By Maj. Gen. Stephen E. FarmenApril 13, 2020

Cpl. Dustin Jobe, noncommissioned officer in charge of lifting provisions, 647th Expeditionary Terminal Operations Element, U.S. Army Reserves, supervises the lifting of an M1A2 Abrams Tank assigned to 2nd Armored Brigade Combat Team, 1st Cavalry Division, over the pier ledge at the Port of Vlissingen, Netherlands, to be lowered onto a low-barge ship for transportation to another location within Europe, Oct. 12, 2019. (Photo by Sgt. Kyle Larsen.)
Cpl. Dustin Jobe, noncommissioned officer in charge of lifting provisions, 647th Expeditionary Terminal Operations Element, U.S. Army Reserves, supervises the lifting of an M1A2 Abrams Tank assigned to 2nd Armored Brigade Combat Team, 1st Cavalry Division, over the pier ledge at the Port of Vlissingen, Netherlands, to be lowered onto a low-barge ship for transportation to another location within Europe, Oct. 12, 2019. (Photo by Sgt. Kyle Larsen.) (Photo Credit: Sgt. Kyle Larsen) VIEW ORIGINAL

If and when America goes to war, we will fight by, with, and through seaports. These critical nodes at home and abroad are key to projecting the nation’s decisive military force, 85% of which is based in the homeland. The Military Surface Deployment and Distribution Command (SDDC) directly builds strategic readiness through a seaport diversification strategy that identifies and exercises mission critical seaports for brigade-sized deployments in preparation for large-scale combat operations around the world.

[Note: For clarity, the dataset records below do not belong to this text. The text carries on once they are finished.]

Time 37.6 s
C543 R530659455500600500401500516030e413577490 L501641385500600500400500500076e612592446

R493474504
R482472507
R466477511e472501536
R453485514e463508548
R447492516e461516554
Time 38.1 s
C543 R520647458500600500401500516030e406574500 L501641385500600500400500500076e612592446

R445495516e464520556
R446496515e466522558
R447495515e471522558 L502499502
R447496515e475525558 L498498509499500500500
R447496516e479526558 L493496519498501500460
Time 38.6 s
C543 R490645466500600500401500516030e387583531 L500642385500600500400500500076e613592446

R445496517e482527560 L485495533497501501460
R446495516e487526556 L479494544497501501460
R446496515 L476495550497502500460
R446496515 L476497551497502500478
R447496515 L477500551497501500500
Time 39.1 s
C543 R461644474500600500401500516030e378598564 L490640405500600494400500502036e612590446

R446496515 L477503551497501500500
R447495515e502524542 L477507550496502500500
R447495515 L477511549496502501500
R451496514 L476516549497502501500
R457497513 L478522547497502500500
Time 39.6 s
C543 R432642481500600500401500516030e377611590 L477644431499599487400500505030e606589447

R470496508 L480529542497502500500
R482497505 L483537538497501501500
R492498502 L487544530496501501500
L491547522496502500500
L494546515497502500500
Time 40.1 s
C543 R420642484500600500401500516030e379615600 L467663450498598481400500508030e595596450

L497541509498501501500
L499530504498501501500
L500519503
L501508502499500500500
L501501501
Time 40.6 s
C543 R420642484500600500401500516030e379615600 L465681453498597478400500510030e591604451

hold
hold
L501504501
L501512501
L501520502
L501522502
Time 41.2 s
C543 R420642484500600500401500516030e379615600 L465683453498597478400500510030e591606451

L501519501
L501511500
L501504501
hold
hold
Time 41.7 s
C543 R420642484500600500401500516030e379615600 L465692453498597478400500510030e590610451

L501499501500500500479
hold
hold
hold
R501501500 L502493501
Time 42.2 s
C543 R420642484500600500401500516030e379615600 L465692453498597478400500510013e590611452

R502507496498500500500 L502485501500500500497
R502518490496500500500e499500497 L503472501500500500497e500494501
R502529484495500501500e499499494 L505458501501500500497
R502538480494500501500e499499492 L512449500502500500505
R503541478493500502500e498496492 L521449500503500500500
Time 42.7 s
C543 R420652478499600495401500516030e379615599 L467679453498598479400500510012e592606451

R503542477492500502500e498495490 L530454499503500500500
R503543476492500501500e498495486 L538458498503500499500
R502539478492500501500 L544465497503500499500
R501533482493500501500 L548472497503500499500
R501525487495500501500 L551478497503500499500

By expanding the portfolio of viable seaports, SDDC provides our military leadership with strategic options to project the force, deter our adversaries, and show commitment to our allies and partners while enabling the Army to rapidly deliver the decisive force capable of fighting and winning anywhere in the world.

In the words of Gen. Gus Perna, commanding ge-neal of U.S. Army Materiel Command, “In war, the difference between being ready and reacting will be measured by the number of lives lost. We must hold ourselves accountable to be ready.”

Therein lies the true profit margin of strategic readiness: We must be ready. We must turn a focused lens toward our military’s strategic readiness. If we expect to maintain our strategic advantage over our enemies, we must expand our options to take the fight to the enemy. Our nation’s readiness for war is critically dependent on our ability to project our forces across the Atlantic and Pacific oceans. To do this, we need ports to move equipment to the point of need.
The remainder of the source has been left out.